1. The nature and purpose of the operation or procedure, possible alternative methods of treatment, the risks involved and the possibility of complication have all been explained to me. I acknowledge that no guarantees have been made to me concerning the results of the operation or procedure. I understand the nature of the operation or procedure to be: Full Mouth Dental Rehabilitation which may include but are not limited to any of the following procedures: comprehensive oral evaluation, dental x-rays, prophylaxis, crowns (stainless steel, composite, or zirconia), composite restorations, sealants, space maintenance, and primary or permanent teeth extractions which will be performed by or under the direction of Dr. Emilee Sexton, DMD.
2. I consent to the administration of treatment that may be considered necessary or desirable in the judgment of the dentist performing the procedure and I will not be notified of necessary changes or additions to the procedure until after the procedure is completed.

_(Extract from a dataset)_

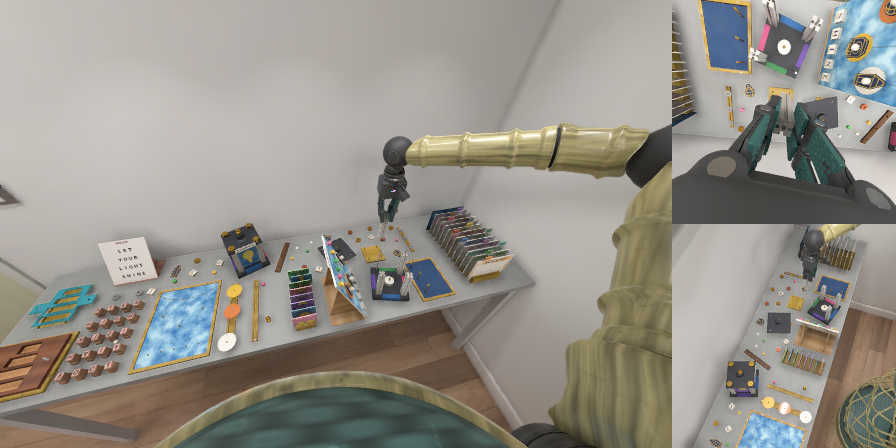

3. I consent to the administration of general anesthesia in order to complete the above named procedure as given by the medical staff of the medical facility.
4. I consent to the disposal by authorities of any tissues or parts which it may be necessary to remove.
5. The risks involved in the performance of the above described procedure include but are not limited to: pain, bleeding, swelling, infection, dry socket, drug reaction, trismus (limited mouth opening), damage to adjacent teeth and/or restorations, tooth lodged into tissue space, root tip fracture, bone or jaw fracture, temporary or permanent numbness or tingling associated with the lower lip and/or tongue, need for additional procedures, sinus exposure, and reaction to local anesthetic. These risks have been explained to me and I understand them fully.
I have read and had explained to me this consent form and I fully understand the contemplated procedure and the risks involved.